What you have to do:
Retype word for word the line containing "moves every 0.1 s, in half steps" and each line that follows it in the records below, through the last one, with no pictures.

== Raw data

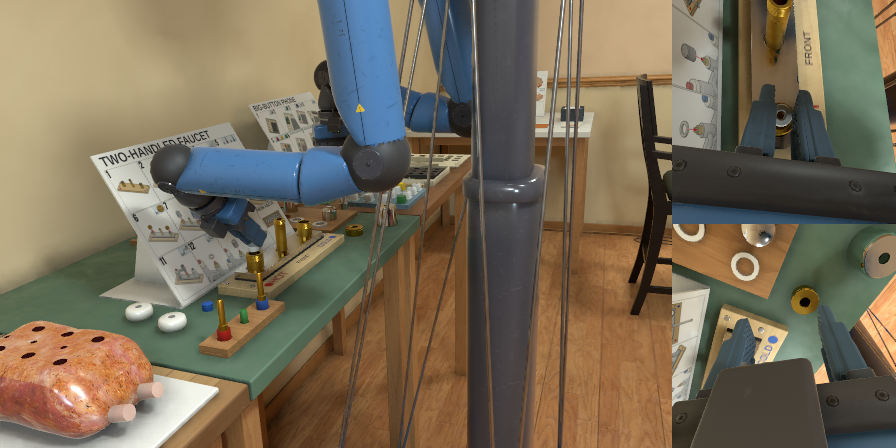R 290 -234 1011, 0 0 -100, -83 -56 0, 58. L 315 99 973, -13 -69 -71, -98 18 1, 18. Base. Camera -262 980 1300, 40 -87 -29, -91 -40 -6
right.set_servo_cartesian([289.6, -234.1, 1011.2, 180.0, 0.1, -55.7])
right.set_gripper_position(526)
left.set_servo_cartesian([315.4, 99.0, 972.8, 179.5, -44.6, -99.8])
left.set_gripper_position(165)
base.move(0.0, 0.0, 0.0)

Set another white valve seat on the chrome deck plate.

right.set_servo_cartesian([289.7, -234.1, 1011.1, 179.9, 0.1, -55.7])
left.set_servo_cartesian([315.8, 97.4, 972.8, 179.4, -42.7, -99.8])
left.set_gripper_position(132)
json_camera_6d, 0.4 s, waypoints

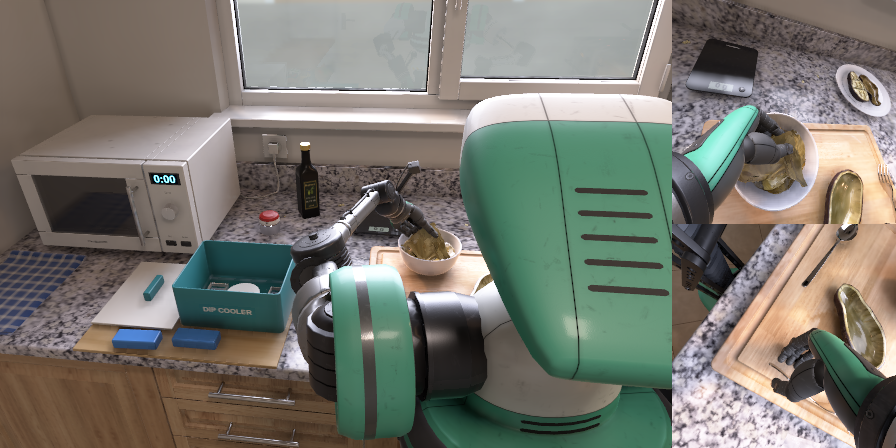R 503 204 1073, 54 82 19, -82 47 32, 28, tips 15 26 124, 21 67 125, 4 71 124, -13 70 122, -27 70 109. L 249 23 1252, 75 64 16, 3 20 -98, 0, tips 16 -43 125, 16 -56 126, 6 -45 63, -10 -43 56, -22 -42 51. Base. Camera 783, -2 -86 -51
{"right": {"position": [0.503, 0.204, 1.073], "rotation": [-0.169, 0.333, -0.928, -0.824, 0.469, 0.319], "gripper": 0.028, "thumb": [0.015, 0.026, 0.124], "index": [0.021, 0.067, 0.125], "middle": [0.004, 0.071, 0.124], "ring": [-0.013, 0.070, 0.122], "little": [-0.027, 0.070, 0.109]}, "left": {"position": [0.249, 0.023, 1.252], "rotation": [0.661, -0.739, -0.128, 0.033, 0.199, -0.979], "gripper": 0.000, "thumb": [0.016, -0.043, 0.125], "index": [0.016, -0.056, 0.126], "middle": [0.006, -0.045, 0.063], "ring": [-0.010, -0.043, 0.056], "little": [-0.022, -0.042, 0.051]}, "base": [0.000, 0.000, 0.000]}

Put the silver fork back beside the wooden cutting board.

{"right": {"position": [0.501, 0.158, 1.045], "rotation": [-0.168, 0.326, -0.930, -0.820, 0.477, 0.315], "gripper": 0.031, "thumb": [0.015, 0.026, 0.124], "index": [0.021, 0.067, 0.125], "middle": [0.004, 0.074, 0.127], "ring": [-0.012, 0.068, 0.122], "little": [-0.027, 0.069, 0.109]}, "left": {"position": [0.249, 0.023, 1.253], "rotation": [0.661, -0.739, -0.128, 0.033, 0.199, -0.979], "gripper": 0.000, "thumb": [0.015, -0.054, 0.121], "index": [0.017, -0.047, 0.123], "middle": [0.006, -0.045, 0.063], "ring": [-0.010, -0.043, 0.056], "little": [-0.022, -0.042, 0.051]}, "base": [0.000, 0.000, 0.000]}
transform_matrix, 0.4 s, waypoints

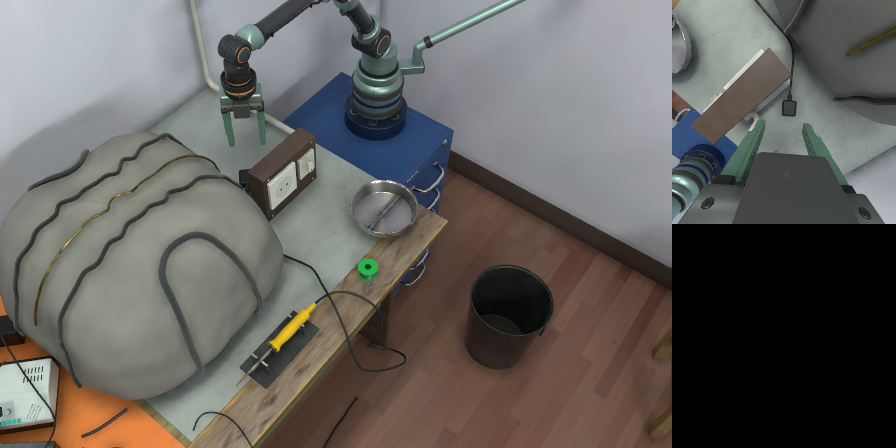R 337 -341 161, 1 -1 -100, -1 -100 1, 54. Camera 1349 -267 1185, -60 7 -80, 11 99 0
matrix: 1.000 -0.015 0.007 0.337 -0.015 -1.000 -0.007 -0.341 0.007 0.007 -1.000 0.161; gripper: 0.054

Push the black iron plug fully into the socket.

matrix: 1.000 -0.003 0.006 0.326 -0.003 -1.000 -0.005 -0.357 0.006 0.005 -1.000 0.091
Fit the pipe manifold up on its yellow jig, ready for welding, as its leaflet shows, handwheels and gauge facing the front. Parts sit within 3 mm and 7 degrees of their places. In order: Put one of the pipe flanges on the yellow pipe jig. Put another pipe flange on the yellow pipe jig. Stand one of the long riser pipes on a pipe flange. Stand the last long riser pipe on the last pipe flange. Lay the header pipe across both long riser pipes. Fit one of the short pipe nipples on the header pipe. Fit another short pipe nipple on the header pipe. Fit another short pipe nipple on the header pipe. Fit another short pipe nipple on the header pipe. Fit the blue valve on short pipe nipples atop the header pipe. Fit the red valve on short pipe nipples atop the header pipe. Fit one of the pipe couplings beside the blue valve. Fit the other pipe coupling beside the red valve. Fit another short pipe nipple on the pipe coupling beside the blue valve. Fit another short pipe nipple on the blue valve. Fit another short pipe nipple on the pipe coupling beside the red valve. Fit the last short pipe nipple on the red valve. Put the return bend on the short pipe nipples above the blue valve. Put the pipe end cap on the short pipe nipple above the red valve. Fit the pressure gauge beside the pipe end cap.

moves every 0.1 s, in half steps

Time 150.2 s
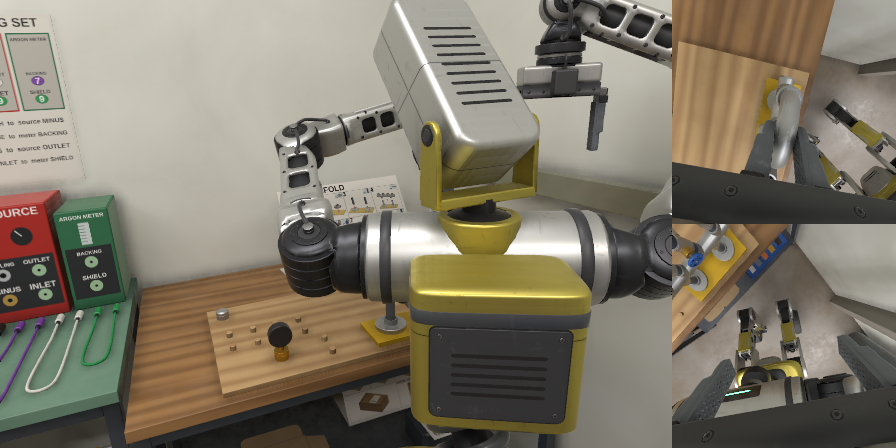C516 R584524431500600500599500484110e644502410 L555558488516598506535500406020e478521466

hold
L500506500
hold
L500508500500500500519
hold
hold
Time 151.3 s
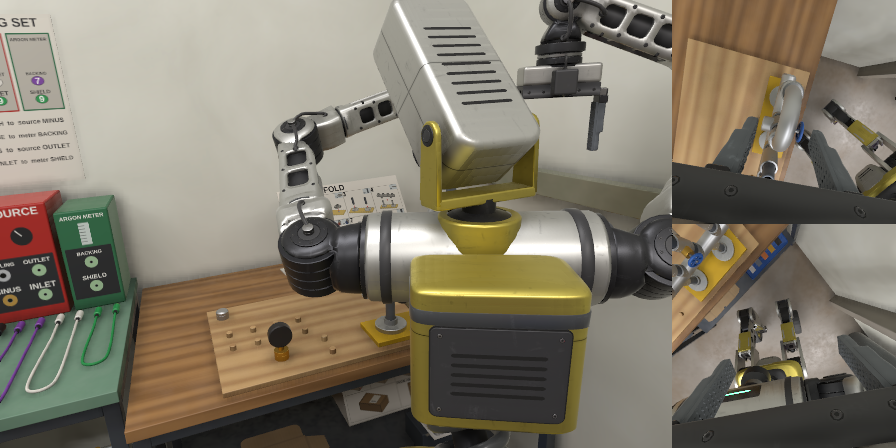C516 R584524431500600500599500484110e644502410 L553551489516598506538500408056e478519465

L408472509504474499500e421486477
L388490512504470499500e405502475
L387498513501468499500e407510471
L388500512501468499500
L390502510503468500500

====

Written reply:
moves every 0.1 s, in half steps

Time 150.2 s
C516 R584524431500600500599500484110e644502410 L555558488516598506535500406020e478521466

hold
L500506500
hold
L500508500500500500519
hold
hold
Time 151.3 s
C516 R584524431500600500599500484110e644502410 L553551489516598506538500408056e478519465

L408472509504474499500e421486477
L388490512504470499500e405502475
L387498513501468499500e407510471
L388500512501468499500
L390502510503468500500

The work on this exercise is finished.